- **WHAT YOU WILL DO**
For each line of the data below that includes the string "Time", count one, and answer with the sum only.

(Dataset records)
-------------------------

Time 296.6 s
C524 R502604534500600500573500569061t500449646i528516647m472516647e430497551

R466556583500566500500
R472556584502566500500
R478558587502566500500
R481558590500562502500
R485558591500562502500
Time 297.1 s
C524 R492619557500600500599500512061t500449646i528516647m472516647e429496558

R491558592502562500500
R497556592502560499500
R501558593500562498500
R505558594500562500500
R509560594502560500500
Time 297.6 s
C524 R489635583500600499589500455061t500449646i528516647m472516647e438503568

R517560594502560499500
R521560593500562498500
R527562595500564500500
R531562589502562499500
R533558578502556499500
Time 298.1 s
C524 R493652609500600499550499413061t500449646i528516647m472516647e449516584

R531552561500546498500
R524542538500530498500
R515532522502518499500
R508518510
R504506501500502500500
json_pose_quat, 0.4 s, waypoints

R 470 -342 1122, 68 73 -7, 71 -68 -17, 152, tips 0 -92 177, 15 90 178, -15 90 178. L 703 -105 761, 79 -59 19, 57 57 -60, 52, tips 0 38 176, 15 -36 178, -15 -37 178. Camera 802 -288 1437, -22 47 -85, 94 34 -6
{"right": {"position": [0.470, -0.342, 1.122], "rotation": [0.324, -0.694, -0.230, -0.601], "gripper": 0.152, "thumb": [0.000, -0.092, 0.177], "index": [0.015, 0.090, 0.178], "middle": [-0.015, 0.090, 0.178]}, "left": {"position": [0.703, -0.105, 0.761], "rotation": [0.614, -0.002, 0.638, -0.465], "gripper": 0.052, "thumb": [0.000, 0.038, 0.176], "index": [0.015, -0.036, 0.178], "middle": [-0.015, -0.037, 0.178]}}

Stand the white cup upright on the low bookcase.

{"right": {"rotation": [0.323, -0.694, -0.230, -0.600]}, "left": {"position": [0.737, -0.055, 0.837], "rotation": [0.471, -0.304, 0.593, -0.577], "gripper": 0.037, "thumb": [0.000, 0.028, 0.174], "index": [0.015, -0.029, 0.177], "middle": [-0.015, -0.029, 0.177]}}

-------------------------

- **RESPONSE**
4